In an exceptionally rare case, a patient with a high genetic risk of developing Alzheimer's appears to have avoided his probable fate for decades, according to new research.

The man's situation is only the third case like this on record, and the only one for the PSEN2 mutation – the other two cases were for a different kind of genetic Alzheimer's.

Not only does this defy what we know about the mutation, which, for those who have it, almost always drives the development of Alzheimer's at around age 50 – his brain was full of amyloid-beta plaques, the sticky protein clumps associated with Alzheimer's neurodegeneration.

A team of researchers has been keeping track of the disease in his family since 2011, as part of a project to better understand dominantly inherited Alzheimer's.

His mother had the PSEN2 mutation, which is believed to drive early Alzheimer's by accelerating amyloid clumping, though it's still unclear exactly how that works. Eleven of her 13 siblings also had this gene mutation. And all were diagnosed with Alzheimer's by roughly age 50.

How did this man dodge the family curse? Scientists studied the man's case, in the hope that his unique history could uncover a more universal mechanism behind the disease, which still evades us.

In both genetic and non-genetic forms of Alzheimer's, amyloid deposits build up slowly in the brain until levels reach a critical point. Along with tangles of another protein called tau, this directly and indirectly leads to neuron death and, ultimately, cognitive decline.

Across ten years of study – led by population geneticist Maria Victoria Fernandez, from the International University of Catalonia, and neuroscientists Jorge Llibre-Guerra and Nelly Joseph-Mathurin, both from Washington University in St Louis – the man's memory and cognitive tests all remained normal.

Genetic tests ruled out the protective mutations that had been found in the two other patients who had resisted Alzheimer's against their genetic odds.

Although his brain was riddled with amyloid by age 61, as they would expect from someone with the PSEN2 mutation, it showed drastically less inflammation than Alzheimer's patients.

What tau proteins they detected were confined to the occipital lobe (at the back of our head, associated with vision), "potentially explaining the preservation of cognitive functions," the authors report. For someone with Alzheimer's, tau would usually be far more widespread, and it didn't even appear to impact his visual or spatial scores in tests.

"This pattern of restricted tau deposition is similar to previously reported extreme resilience cases," the authors note. "This containment of tau pathology, a common feature across currently known extremely resilient individuals, might be a critical factor in delaying the onset of Alzheimer's symptoms."

Of course, with a one-man sample size, it's impossible to tease apart exactly which aspects are truly involved. But the case study does open some interesting lines of inquiry, the most major being that, despite prevailing theories, an abundance of amyloid did not seem to confer Alzheimer's on this particular man.

The authors suspect that in cases like this, where tau deposits are prevented from spreading, the cascade that leads to typical Alzheimer's symptoms may be interrupted, or significantly slowed, regardless of amyloid.

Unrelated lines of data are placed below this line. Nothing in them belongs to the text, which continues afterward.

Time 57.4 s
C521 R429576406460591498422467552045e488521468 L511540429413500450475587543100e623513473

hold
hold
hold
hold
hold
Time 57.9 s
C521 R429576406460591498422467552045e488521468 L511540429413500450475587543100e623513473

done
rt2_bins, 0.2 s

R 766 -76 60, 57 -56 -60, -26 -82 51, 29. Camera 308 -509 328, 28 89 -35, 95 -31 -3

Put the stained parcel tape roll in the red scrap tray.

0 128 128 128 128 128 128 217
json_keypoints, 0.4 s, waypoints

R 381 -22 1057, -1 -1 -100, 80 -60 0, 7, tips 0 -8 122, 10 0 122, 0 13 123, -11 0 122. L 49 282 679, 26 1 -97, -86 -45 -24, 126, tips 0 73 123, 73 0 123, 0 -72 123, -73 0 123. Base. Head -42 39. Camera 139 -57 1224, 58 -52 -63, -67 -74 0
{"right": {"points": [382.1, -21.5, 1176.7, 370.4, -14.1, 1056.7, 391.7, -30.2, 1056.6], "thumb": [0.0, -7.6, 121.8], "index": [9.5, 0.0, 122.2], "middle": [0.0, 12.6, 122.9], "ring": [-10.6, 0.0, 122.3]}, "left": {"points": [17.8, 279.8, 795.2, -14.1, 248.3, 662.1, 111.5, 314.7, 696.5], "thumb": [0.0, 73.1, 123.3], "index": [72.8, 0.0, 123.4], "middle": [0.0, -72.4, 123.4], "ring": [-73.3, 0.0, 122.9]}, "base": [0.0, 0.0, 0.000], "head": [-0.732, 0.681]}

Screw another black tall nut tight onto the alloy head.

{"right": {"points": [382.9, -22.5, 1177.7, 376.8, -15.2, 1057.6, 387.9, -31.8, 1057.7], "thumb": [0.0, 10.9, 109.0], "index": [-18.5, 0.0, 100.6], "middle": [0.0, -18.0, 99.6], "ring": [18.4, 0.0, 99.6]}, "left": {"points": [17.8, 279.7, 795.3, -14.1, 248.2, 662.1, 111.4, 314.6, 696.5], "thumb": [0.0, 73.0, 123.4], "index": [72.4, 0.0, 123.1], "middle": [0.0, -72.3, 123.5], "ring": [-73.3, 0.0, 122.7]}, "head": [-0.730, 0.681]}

He did have nine genetic variants that were absent among his PSEN2-affected family members. Six of these haven't been linked to Alzheimer's before, but they do have a hand in brain inflammation and protein folding.

The team thinks an unlikely combo, of these genes, and the man's years of exposure to high heat while working as a mechanic in a diesel engine navy ship, may have steered him clear of the regular PSEN2 path.

"Chronic exposure to such stress could activate cellular pathways involved in heat shock response and protein folding, which have been implicated in cellular resilience in neurodegenerative diseases," the authors note.

"Understanding the mechanisms that restrict tau spread in this individual could provide crucial insights into potential therapeutic targets for preventing or slowing the progression of AD."

This research was published in Nature Medicine.